Safeguards Engineering builds and operates the infrastructure that keeps Anthropic's AI systems safe in production. As a Technical Program Manager for Safeguards Infrastructure and Evals, you'll own the operational health and forward momentum of this stack.

Your primary responsibility is driving reliability , owning the incident-response and post-mortem process, ensuring SLOs are defined and met in partnership with various teams, and making sure that when things go wrong, the right people know, the right actions get taken, and those actions actually get closed out.

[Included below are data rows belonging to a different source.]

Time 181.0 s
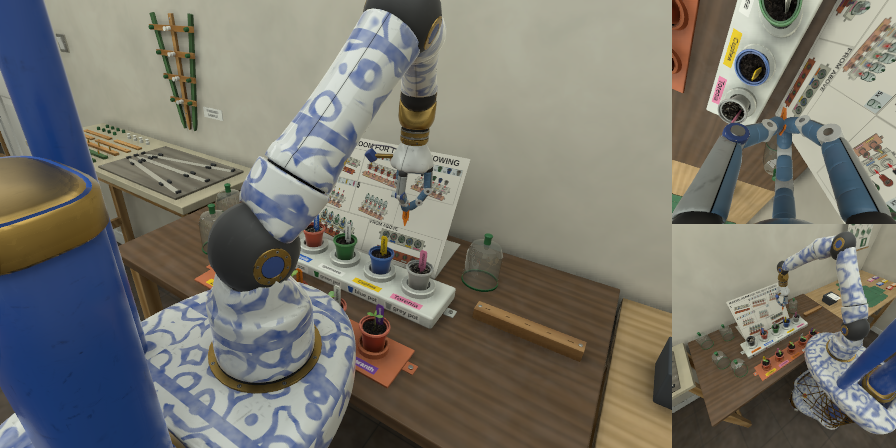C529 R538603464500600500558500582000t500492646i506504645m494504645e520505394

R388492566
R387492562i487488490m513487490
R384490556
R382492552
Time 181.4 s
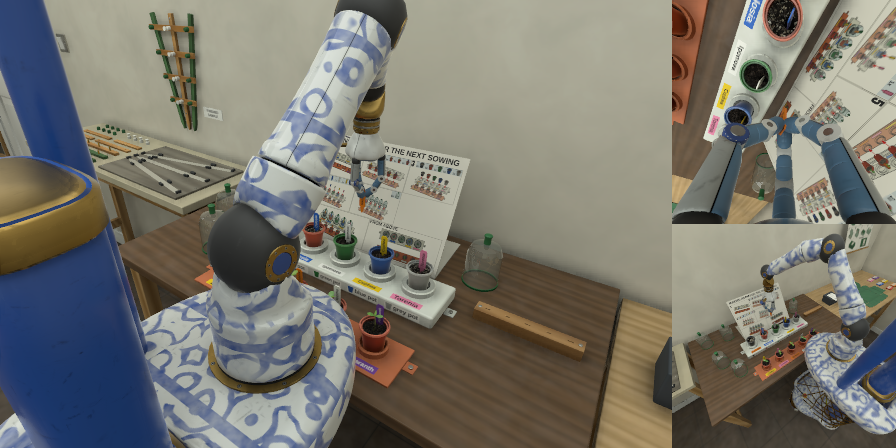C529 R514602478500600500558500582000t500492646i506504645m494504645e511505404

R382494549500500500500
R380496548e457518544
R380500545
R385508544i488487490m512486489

Alongside that ongoing operational rhythm, you'll coordinate the larger platform investments: migrations, eval-platform improvements, and the cross-team dependencies that connect them.

This role sits at the intersection of operations and program management. It requires genuine technical depth , you need to understand how these systems work well enough to triage effectively, judge what's actually safety-critical versus what can wait, and have informed conversations with the engineers building and maintaining them.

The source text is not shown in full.